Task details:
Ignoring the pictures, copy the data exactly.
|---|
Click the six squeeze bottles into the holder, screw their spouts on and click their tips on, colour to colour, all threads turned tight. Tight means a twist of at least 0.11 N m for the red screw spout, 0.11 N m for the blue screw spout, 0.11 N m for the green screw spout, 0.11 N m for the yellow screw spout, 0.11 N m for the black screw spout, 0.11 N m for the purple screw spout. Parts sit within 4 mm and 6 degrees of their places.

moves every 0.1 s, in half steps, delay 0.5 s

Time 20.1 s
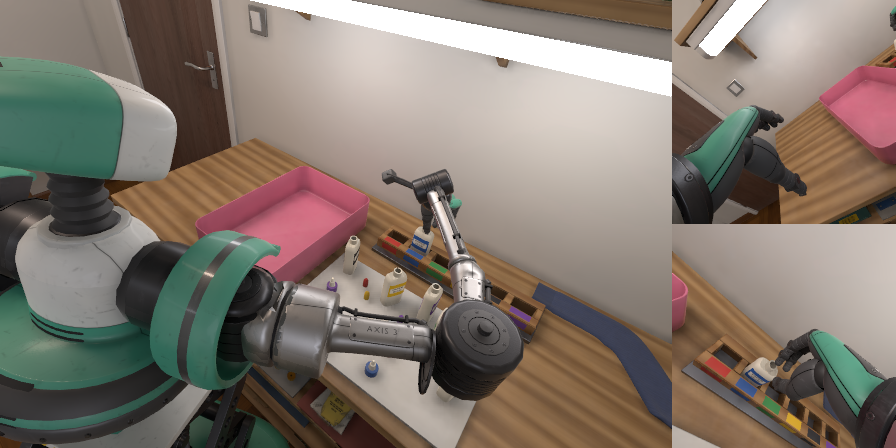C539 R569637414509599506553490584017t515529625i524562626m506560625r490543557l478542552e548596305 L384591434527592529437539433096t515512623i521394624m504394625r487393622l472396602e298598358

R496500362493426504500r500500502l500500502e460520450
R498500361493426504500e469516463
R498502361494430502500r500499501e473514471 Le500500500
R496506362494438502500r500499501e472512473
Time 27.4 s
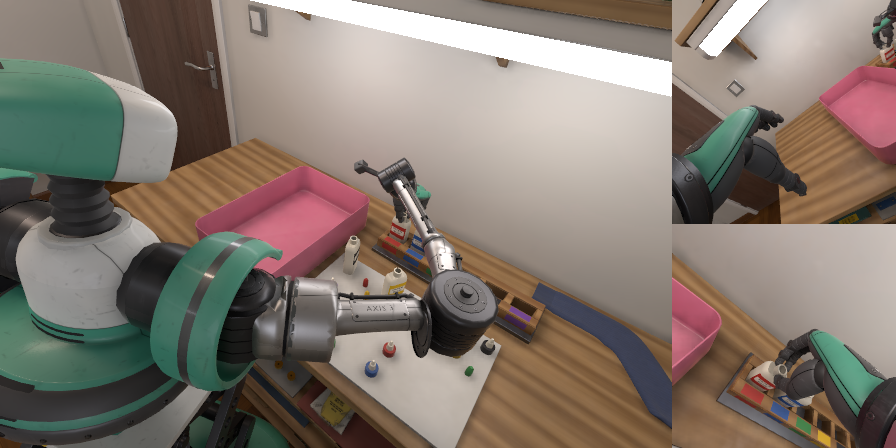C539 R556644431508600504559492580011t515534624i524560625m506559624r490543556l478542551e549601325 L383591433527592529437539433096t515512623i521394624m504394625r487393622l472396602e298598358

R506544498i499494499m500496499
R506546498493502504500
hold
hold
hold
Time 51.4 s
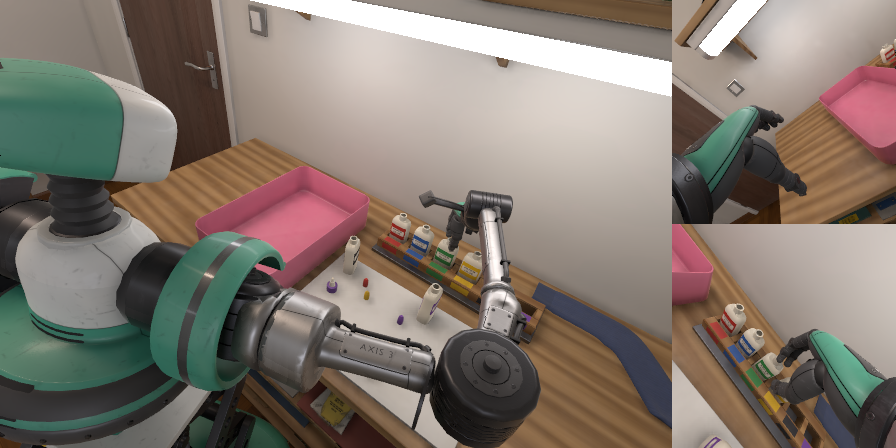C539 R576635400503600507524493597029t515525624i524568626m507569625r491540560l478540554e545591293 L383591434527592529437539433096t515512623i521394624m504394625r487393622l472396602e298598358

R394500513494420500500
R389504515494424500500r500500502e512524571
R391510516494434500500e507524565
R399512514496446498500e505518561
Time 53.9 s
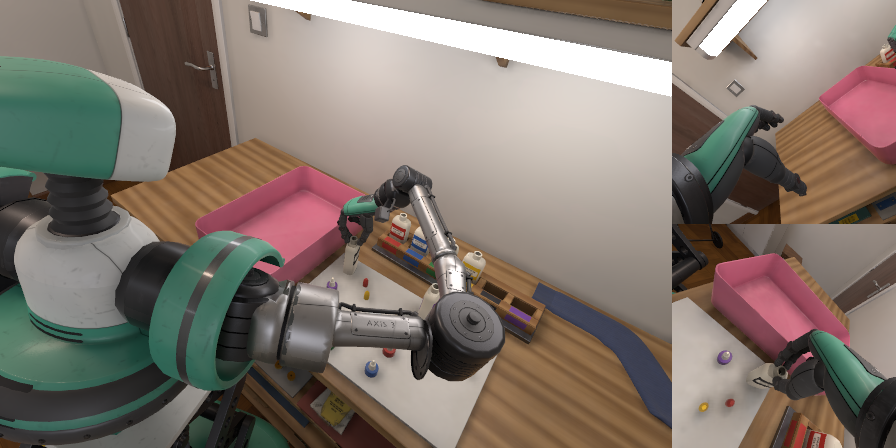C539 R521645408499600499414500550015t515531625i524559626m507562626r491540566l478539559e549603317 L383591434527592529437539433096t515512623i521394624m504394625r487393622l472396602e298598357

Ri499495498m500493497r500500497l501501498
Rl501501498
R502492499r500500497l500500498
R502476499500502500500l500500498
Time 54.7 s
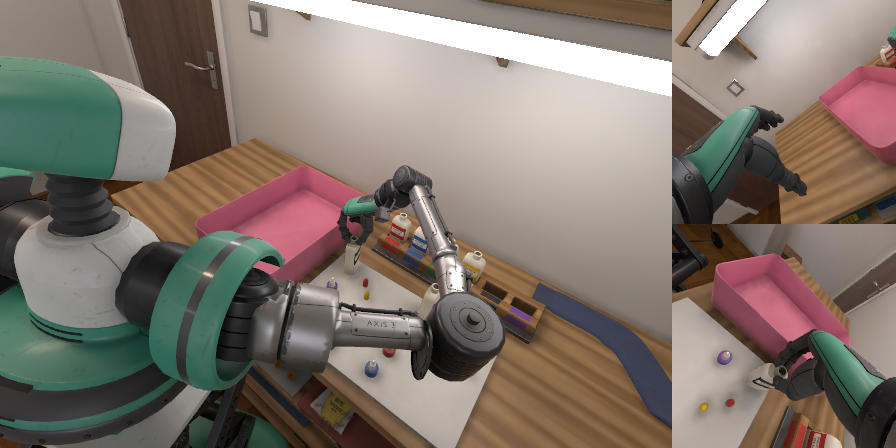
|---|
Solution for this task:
Click the six squeeze bottles into the holder, screw their spouts on and click their tips on, colour to colour, all threads turned tight. Tight means a twist of at least 0.11 N m for the red screw spout, 0.11 N m for the blue screw spout, 0.11 N m for the green screw spout, 0.11 N m for the yellow screw spout, 0.11 N m for the black screw spout, 0.11 N m for the purple screw spout. Parts sit within 4 mm and 6 degrees of their places.

moves every 0.1 s, in half steps, delay 0.5 s

Time 20.1 s
C539 R569637414509599506553490584017t515529625i524562626m506560625r490543557l478542552e548596305 L384591434527592529437539433096t515512623i521394624m504394625r487393622l472396602e298598358

R496500362493426504500r500500502l500500502e460520450
R498500361493426504500e469516463
R498502361494430502500r500499501e473514471 Le500500500
R496506362494438502500r500499501e472512473
Time 27.4 s
C539 R556644431508600504559492580011t515534624i524560625m506559624r490543556l478542551e549601325 L383591433527592529437539433096t515512623i521394624m504394625r487393622l472396602e298598358

R506544498i499494499m500496499
R506546498493502504500
hold
hold
hold
Time 51.4 s
C539 R576635400503600507524493597029t515525624i524568626m507569625r491540560l478540554e545591293 L383591434527592529437539433096t515512623i521394624m504394625r487393622l472396602e298598358

R394500513494420500500
R389504515494424500500r500500502e512524571
R391510516494434500500e507524565
R399512514496446498500e505518561
Time 53.9 s
C539 R521645408499600499414500550015t515531625i524559626m507562626r491540566l478539559e549603317 L383591434527592529437539433096t515512623i521394624m504394625r487393622l472396602e298598357

Ri499495498m500493497r500500497l501501498
Rl501501498
R502492499r500500497l500500498
R502476499500502500500l500500498
Time 54.7 s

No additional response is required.